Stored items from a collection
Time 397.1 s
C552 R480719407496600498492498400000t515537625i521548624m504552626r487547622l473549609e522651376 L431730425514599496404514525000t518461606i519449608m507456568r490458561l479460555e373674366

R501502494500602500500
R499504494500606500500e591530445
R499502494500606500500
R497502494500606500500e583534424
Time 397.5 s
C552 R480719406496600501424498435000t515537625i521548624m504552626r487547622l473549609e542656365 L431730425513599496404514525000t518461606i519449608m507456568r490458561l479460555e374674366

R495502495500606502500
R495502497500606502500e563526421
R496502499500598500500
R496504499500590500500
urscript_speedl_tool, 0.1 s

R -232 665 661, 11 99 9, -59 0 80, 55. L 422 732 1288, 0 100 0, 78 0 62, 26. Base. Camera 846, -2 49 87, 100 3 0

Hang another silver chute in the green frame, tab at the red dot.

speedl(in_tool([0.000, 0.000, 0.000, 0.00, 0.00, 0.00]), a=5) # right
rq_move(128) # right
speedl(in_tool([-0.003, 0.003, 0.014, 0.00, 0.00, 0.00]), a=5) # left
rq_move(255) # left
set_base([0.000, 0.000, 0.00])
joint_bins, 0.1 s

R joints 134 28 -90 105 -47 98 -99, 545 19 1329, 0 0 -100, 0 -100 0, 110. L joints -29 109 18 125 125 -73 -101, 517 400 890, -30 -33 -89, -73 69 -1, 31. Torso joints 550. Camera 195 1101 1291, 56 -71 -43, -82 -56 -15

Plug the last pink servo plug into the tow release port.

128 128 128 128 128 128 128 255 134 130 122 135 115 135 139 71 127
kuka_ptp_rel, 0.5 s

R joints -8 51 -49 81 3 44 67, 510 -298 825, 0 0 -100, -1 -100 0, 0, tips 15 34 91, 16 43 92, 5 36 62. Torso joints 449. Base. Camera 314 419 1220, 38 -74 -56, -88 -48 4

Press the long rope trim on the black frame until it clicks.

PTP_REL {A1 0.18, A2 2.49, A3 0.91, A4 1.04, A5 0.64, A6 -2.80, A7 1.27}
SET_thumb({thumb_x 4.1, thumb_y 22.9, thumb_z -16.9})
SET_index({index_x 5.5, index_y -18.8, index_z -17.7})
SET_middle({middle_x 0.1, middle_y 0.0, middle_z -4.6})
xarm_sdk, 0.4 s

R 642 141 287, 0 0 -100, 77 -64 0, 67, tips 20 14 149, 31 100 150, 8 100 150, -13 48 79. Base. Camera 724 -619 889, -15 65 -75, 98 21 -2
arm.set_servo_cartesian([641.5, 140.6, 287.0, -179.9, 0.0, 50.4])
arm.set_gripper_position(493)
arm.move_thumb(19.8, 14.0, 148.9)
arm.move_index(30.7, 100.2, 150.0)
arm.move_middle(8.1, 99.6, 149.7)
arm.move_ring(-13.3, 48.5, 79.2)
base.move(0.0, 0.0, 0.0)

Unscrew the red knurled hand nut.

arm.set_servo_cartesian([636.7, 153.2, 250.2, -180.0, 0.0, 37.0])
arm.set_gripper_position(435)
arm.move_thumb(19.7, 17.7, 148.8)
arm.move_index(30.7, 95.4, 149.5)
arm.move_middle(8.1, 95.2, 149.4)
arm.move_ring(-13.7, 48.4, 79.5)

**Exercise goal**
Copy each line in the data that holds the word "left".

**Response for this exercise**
speedl(in_tool([-0.003, 0.003, 0.014, 0.00, 0.00, 0.00]), a=5) # left
rq_move(255) # left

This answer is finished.